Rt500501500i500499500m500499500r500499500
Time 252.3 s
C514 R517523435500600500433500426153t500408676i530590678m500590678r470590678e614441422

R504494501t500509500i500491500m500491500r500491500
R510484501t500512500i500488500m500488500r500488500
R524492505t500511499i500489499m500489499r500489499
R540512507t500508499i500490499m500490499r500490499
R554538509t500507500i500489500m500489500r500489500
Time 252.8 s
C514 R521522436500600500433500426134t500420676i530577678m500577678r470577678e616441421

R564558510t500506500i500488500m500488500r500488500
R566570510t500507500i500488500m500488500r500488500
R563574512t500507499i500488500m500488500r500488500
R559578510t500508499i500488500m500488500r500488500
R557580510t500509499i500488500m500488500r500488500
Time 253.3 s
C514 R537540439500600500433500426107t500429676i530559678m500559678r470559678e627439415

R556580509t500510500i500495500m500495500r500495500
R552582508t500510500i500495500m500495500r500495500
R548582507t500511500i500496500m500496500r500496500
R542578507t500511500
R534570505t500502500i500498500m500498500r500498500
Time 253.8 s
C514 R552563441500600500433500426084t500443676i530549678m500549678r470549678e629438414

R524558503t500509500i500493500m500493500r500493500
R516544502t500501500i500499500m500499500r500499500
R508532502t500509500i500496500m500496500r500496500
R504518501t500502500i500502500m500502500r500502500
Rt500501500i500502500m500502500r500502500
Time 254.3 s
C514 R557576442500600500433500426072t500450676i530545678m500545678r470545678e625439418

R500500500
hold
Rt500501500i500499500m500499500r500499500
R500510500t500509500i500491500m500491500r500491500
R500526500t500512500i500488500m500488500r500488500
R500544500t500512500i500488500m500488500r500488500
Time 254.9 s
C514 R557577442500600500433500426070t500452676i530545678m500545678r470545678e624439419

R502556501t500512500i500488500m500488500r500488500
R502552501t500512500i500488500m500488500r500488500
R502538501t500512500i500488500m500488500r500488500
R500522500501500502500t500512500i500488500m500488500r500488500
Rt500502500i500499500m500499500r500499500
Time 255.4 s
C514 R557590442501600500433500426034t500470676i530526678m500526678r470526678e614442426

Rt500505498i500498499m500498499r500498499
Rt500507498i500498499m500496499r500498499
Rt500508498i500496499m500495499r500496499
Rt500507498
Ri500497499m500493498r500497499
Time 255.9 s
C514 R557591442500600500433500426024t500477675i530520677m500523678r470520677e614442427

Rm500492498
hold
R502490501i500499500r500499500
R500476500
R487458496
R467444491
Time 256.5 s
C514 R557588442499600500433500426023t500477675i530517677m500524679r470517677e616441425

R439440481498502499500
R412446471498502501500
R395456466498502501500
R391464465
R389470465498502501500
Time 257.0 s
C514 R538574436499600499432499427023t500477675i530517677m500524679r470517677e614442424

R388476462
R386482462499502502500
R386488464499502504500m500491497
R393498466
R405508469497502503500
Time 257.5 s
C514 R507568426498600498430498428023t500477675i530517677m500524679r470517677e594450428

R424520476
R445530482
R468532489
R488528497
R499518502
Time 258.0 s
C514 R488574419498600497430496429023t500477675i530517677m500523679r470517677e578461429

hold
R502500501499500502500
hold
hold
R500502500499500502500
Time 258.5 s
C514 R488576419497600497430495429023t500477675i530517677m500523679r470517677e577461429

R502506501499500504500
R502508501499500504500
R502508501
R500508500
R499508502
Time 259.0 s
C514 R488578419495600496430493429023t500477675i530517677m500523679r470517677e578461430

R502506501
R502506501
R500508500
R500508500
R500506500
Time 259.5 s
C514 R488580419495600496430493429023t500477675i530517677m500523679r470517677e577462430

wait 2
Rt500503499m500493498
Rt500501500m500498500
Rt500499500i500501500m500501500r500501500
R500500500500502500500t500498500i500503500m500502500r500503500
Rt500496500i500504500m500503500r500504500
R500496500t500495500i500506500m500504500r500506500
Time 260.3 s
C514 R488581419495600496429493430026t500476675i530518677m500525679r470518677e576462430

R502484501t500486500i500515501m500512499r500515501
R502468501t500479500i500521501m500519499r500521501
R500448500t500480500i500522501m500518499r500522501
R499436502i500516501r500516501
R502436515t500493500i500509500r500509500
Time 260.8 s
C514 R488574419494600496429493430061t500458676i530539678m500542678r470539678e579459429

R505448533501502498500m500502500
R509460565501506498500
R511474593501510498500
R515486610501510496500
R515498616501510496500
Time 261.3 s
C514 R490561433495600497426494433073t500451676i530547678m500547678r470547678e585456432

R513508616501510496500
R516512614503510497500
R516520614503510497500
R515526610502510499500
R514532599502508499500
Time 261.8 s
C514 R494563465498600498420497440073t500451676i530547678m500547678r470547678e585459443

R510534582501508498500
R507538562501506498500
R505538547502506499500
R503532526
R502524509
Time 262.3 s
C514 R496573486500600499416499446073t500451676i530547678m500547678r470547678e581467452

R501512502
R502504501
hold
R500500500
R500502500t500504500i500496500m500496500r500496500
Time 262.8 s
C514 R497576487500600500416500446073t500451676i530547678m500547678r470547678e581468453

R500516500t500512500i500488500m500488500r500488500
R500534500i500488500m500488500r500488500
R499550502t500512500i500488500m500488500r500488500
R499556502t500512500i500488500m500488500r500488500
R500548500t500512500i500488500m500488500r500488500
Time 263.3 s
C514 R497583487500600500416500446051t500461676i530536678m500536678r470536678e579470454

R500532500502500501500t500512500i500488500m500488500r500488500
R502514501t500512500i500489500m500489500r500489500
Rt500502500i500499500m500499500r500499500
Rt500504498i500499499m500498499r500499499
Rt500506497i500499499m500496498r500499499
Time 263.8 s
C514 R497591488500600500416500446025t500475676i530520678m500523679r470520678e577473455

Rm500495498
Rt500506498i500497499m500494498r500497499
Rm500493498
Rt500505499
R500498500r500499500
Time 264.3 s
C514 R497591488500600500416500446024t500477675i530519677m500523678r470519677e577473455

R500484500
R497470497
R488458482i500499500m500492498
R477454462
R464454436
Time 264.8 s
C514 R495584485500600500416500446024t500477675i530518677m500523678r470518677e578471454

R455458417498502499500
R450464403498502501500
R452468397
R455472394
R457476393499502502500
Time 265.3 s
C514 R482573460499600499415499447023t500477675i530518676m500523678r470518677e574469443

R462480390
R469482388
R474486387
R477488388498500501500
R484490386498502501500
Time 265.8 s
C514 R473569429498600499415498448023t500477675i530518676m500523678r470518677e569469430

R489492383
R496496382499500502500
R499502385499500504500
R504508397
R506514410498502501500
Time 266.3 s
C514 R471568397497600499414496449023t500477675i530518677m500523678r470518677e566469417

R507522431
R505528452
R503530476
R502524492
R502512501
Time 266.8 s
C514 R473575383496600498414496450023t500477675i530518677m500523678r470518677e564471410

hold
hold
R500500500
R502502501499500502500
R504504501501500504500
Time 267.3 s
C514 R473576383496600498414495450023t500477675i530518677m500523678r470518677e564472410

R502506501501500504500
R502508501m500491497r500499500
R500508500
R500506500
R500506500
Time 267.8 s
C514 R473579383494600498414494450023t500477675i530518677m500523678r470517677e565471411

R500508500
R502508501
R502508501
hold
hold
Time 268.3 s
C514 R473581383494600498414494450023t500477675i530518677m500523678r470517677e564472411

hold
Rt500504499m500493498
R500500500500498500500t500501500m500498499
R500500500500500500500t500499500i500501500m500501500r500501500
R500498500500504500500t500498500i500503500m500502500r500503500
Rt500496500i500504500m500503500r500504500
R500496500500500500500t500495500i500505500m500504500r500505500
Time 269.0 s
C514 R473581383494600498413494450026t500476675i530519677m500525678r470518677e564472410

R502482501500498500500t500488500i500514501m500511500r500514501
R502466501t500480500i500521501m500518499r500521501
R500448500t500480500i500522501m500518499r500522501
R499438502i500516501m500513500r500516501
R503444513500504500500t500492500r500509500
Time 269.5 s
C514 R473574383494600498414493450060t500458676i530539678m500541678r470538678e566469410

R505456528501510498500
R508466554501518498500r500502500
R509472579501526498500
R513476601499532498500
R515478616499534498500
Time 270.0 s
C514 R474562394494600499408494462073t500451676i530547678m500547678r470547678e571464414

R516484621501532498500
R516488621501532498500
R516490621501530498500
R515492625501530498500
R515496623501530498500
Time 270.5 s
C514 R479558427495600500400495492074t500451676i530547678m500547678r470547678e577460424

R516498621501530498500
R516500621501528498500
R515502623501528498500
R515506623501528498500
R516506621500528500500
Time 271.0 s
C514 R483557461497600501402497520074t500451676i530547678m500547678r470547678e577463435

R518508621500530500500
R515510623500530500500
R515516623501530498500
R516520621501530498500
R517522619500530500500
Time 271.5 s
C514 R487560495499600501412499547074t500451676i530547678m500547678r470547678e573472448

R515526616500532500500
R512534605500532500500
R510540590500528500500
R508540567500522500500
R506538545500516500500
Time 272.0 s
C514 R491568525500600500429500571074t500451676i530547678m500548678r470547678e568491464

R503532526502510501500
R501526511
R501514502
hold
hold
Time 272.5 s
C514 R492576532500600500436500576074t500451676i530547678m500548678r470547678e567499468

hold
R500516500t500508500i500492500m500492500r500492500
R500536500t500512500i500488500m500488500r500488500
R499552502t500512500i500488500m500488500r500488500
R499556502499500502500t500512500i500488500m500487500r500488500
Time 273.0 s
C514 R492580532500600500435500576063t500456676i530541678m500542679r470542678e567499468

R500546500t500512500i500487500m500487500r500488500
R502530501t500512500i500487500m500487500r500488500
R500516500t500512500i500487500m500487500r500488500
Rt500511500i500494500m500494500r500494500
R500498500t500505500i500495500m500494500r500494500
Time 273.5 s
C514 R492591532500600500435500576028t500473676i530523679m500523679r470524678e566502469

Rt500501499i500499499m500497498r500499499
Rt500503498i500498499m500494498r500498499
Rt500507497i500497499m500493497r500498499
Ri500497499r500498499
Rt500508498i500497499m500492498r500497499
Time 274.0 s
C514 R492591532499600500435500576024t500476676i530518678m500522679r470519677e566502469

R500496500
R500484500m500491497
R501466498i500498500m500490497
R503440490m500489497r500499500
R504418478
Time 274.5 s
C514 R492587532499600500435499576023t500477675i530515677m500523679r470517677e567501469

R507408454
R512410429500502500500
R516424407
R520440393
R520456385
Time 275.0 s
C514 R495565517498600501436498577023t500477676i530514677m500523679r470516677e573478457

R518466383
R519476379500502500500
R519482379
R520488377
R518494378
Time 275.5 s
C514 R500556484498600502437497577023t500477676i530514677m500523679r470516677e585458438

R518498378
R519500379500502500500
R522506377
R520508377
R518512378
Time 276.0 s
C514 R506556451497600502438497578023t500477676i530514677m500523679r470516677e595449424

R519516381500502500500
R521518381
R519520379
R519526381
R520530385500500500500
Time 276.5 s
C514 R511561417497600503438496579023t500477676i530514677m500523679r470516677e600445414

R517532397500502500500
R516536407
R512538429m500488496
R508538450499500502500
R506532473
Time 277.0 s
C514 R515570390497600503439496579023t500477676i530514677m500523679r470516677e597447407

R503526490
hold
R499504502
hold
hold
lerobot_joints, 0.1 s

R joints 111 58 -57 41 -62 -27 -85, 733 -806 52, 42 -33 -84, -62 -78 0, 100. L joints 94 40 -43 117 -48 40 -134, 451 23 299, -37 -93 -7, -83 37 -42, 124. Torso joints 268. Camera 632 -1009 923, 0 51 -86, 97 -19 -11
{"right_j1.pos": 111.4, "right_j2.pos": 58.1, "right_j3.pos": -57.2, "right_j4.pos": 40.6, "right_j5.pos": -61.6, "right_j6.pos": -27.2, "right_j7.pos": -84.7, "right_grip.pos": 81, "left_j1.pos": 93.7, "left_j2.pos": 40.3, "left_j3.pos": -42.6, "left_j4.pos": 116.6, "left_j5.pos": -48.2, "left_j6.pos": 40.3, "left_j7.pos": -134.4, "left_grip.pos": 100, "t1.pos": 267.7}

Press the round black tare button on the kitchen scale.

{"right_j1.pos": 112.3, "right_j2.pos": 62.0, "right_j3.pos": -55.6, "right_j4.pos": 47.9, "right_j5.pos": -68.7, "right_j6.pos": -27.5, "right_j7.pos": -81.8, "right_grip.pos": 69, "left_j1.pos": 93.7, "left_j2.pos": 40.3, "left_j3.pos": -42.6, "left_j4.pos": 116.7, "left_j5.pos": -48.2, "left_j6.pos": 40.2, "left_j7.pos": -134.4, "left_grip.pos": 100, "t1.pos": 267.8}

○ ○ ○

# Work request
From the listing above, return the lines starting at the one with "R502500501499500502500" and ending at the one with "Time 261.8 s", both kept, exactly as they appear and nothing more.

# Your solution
R502500501499500502500
hold
hold
R500502500499500502500
Time 258.5 s
C514 R488576419497600497430495429023t500477675i530517677m500523679r470517677e577461429

R502506501499500504500
R502508501499500504500
R502508501
R500508500
R499508502
Time 259.0 s
C514 R488578419495600496430493429023t500477675i530517677m500523679r470517677e578461430

R502506501
R502506501
R500508500
R500508500
R500506500
Time 259.5 s
C514 R488580419495600496430493429023t500477675i530517677m500523679r470517677e577462430

wait 2
Rt500503499m500493498
Rt500501500m500498500
Rt500499500i500501500m500501500r500501500
R500500500500502500500t500498500i500503500m500502500r500503500
Rt500496500i500504500m500503500r500504500
R500496500t500495500i500506500m500504500r500506500
Time 260.3 s
C514 R488581419495600496429493430026t500476675i530518677m500525679r470518677e576462430

R502484501t500486500i500515501m500512499r500515501
R502468501t500479500i500521501m500519499r500521501
R500448500t500480500i500522501m500518499r500522501
R499436502i500516501r500516501
R502436515t500493500i500509500r500509500
Time 260.8 s
C514 R488574419494600496429493430061t500458676i530539678m500542678r470539678e579459429

R505448533501502498500m500502500
R509460565501506498500
R511474593501510498500
R515486610501510496500
R515498616501510496500
Time 261.3 s
C514 R490561433495600497426494433073t500451676i530547678m500547678r470547678e585456432

R513508616501510496500
R516512614503510497500
R516520614503510497500
R515526610502510499500
R514532599502508499500
Time 261.8 s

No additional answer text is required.